- Born: October 1943 (age 82) Dora, Cyprus
- Occupation: Businesswoman
- Spouse: Chris Lazari ​ ​(m. 1965; died 2015)​
- Children: 3

= Maritsa Lazari =

Cyprus-born British billionaire businesswoman (b. 1943)

Maritsa Lazari (born October 1943) is a Cyprus-born British billionaire businesswoman. She was married to the Cyprus-born British billionaire property developer Chris Lazari until his death in 2015. As of May 2022, her net worth was estimated at US$2.7 billion.

== Early life ==
Maritsa Lazari was born in October 1943 in Cyprus. She emigrated with her family to London at the age of 16.

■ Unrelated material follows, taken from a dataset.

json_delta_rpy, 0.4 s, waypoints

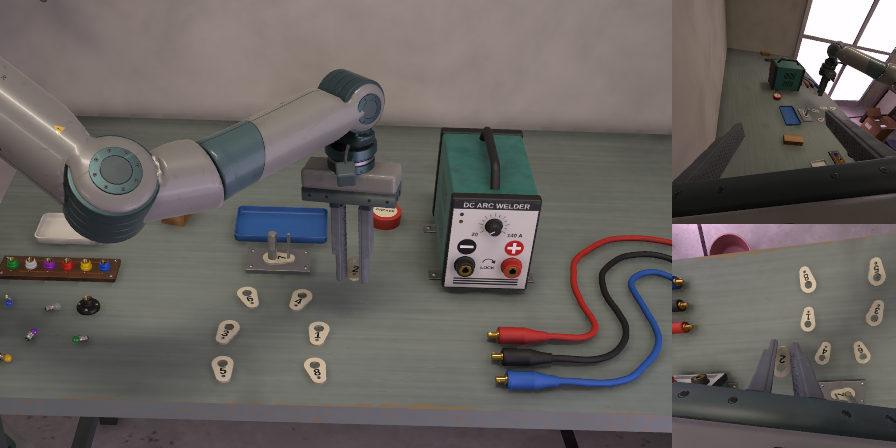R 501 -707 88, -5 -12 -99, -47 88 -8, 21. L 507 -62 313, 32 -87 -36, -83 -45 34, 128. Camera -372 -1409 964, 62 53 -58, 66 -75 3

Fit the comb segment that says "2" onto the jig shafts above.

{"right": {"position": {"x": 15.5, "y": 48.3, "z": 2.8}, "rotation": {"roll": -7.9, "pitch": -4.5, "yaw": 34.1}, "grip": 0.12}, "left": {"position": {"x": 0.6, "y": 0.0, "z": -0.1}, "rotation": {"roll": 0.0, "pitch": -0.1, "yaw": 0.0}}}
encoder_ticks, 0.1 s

Lazari met her future husband and fellow Cypriot Chris Lazari in the UK and the couple married in 1965.

== Career ==
Chris Lazari created a successful fashion line, Drendie Girl, and in 1978 the couple used profits from the company to invest in commercial property.

Maritsa was a director of the property investment business, Lazari Investments, from its founding. She is listed as a founder of a business.

Lazari Investments owns a number of commercial and residential developments in London, including the Brunswick Centre.

== Personal life ==
Maritsa lives in London, UK, and has three children. The family founded the Christo Lazari Foundation in 2017, which supports Cypriot, Greek Orthodox and medical causes. The Foundation donated £3.25m of investment property to the children's charity Radiomarathan.